さらに、経年によるDNAが変性している可能性や、

資料状態によるDNA劣化の可能性も否定する必要があります。

だから、検証結果見せてよ♪・・えっ・・無いの!

・・つまり、ただのコンタミ「資料汚染」って事でしょ。

 

 

だから、最初の鑑定結果が間違っているんだぁ~!

なんだそれ?

 

 

高精度で最新のDNA鑑定の結果だから。

・・あのね・・

例をあげると、DNA抽出技術なら以前のマニュアルの方が高精度です。

ただ、検査者の“腕”に依存する事が多く、反証検査して同じならない場合もある。

だから、科学的検証に問題があるとされ、あえて使用されない方法もあるんです。

ですから、最新鑑定法がすべて高精度、という考えは間違えです。

 

 

大学の偉い先生が言うのだから。

・・え~とですね・・

法科学のDNAラボってどの位の検体を回しているか、ご存じですか?

~GENESIS Workstation 200~

(数多くの試料をあつかうためにはバイオ・ロボットは欠かせない)

(どんなに進化した最新装置でもコントロールは“人”、洗練された知識と技術が必要です)

 

アメリカのCSIや日本の科捜研の平均は“1日”に30-50検体前後

大型のForensic DNAラボでは“1日”に250検体を処理します。それもたった十数名で

 大学ラボの平均は、“1年間”に20-50検体程度、

高価なキット試薬のほとんが消費期限切れで廃棄されます。

 

技術的な経験値がまったく違うのが、お解りになりますか?

・・ですから、思いっきりピント外れてる先生も・・

 

 

人の話も聞けるのが経験豊富なProfessional、人の話し聞かないのが偉い先生

あなたなら、相談したいのなら、どっち?

 

 

 

 

 

このページの冒頭に書いた

科学的根拠とは、どんなに正しいと思われる事象であっても、何らかの意味を持ち、

この意味を示す事が出来なければ、科学的根拠とはなりえない。

 

この語は、師匠の「ヘンリー・リー博士」から毎度しつこく教え込まれた言葉です。

 

もし「リー博士」が受検し、まだ私が助手だったら・・

 

きっと、検出されなかった仮説を20件くらい用意し、

突然ラボに現れ・・

「君・・この仮説、すべて実験による科学的検証を行い、否定しなさい」

でええぇぇぇぇ~

 

違うDNAが出た・・

「君・・このDNA型、誰だか特定してきなさい。
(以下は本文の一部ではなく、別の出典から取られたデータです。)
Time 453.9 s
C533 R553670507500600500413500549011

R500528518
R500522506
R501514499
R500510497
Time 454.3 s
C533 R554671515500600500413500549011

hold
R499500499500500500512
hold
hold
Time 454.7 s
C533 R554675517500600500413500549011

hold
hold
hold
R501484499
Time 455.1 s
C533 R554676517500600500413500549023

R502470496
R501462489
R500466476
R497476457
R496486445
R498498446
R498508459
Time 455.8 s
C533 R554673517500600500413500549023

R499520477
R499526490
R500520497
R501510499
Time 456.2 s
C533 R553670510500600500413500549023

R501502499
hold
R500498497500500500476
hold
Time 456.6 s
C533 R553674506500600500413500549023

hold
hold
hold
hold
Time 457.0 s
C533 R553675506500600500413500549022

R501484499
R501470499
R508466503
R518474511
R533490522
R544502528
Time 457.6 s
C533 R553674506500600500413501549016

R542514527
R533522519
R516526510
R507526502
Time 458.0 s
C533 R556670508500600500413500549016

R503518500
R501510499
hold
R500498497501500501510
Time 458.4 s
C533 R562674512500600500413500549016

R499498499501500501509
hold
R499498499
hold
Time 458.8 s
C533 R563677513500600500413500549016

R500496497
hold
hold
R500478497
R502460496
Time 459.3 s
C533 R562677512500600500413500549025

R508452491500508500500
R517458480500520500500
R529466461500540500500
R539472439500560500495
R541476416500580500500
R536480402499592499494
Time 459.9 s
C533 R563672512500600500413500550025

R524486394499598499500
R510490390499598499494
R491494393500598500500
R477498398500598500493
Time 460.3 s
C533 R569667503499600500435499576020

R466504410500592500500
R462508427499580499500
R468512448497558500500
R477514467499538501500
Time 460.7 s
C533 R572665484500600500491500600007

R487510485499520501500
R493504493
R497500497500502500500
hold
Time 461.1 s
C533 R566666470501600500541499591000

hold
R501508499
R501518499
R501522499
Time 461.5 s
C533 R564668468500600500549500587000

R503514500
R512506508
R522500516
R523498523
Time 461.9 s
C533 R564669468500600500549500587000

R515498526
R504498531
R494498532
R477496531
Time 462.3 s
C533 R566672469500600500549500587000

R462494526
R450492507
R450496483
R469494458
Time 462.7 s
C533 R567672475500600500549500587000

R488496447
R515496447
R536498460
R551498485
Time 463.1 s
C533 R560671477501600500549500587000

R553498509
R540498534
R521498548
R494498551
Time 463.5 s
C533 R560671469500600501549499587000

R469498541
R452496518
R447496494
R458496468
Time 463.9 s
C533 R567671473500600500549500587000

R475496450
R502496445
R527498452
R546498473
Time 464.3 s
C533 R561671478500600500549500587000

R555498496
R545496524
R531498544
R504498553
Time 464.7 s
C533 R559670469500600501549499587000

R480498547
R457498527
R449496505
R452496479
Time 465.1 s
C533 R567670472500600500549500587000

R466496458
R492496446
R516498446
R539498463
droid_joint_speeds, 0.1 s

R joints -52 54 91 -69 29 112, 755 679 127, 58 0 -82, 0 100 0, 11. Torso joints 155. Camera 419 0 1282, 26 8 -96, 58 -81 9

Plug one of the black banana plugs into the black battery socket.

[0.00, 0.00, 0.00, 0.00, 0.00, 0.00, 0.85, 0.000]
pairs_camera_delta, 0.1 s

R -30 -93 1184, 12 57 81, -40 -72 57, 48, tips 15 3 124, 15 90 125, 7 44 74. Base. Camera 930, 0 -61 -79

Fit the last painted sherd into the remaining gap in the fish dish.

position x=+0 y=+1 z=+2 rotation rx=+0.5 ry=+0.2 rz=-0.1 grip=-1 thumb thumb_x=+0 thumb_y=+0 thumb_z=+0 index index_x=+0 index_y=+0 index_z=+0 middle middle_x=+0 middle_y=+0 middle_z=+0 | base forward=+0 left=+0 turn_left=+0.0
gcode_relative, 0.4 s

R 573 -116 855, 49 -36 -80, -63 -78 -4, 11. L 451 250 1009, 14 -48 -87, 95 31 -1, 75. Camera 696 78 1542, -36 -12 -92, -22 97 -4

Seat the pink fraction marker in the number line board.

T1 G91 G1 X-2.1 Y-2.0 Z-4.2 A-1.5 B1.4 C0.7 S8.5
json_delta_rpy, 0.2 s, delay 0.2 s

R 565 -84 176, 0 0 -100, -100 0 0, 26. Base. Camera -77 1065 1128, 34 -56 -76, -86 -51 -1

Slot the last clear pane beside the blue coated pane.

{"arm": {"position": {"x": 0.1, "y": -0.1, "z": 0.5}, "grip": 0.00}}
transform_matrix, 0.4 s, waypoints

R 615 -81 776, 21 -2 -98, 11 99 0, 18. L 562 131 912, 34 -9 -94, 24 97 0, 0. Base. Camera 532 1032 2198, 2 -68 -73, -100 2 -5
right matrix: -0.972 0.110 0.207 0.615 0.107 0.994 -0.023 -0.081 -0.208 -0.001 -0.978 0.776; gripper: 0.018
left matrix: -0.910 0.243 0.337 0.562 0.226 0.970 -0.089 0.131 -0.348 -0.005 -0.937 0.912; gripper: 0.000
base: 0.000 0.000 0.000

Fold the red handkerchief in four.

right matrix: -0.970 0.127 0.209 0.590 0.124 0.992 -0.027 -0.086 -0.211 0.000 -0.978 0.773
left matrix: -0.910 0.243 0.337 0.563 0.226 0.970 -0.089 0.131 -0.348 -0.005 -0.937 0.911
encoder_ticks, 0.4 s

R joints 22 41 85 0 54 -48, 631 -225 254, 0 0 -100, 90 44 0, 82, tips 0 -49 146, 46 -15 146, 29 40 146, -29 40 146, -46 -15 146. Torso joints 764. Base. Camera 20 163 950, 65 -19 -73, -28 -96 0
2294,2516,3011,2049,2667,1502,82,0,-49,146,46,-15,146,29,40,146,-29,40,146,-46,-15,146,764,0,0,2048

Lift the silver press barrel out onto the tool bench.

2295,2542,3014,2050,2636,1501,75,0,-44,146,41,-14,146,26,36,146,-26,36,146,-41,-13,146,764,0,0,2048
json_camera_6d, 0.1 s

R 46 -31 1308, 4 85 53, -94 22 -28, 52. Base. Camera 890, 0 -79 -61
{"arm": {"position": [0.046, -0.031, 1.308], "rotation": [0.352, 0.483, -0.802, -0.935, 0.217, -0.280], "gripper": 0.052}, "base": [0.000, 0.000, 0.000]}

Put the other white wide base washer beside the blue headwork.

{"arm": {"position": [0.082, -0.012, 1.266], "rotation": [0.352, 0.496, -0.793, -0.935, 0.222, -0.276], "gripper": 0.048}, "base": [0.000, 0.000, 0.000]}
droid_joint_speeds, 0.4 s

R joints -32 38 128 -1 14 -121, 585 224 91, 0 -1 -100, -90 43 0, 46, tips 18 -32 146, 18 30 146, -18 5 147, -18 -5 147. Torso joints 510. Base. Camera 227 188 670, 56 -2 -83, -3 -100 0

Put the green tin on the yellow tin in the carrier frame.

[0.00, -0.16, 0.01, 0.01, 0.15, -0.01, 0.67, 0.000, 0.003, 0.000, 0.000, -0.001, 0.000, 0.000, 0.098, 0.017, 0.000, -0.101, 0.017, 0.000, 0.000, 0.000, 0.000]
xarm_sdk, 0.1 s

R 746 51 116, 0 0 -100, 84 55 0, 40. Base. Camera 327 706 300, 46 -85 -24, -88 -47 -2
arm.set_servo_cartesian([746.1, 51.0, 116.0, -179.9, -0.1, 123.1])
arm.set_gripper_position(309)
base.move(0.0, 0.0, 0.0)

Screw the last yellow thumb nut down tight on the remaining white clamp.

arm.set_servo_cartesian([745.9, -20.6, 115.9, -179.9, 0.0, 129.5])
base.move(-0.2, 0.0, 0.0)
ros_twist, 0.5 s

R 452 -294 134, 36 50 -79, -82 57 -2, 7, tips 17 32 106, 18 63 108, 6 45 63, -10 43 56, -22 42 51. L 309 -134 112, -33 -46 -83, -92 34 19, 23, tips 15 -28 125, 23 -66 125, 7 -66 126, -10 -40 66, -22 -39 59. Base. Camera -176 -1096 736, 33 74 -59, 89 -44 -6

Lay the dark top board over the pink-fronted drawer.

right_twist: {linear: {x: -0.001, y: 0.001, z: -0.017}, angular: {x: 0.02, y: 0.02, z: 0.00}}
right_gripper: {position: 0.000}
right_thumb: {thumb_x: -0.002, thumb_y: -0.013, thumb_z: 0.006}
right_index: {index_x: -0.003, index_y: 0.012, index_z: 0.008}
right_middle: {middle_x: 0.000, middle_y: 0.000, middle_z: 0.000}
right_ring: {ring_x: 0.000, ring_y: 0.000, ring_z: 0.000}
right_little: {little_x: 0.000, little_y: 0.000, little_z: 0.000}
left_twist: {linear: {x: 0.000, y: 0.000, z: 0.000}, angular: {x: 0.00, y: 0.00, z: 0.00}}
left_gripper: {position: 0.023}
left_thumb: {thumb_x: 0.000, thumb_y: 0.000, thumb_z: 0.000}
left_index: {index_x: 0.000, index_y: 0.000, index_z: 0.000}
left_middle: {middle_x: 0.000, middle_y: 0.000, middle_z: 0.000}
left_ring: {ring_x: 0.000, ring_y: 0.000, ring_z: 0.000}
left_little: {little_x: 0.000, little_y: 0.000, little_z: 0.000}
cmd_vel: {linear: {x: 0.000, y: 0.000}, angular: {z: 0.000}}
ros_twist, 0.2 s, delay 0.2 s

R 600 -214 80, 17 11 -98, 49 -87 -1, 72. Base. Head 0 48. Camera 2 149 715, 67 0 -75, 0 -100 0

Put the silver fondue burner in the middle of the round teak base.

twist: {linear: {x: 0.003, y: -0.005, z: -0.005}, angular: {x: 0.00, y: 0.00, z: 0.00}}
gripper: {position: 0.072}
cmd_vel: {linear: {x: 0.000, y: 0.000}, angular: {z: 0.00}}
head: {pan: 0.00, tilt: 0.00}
2-3名のコンタミの可能性も踏まえて」

ぎょぇぇぇぇぇ~

 

 

(たぶん倒れるな、きっと)

(これくらい平気で言う人だから)

 

 

とにかく証拠にこだわる先生で、否定も肯定も全て証拠を持って証明して行きます。

机上の空論は許さない! すべては証拠に語らせろ!

・・ と ・・

だから、一流の世界的法科学者と呼ばれるのです。

 

 

現在の日本では、仮説や推論が多く、証拠を軽んじる論争が多いように感じます。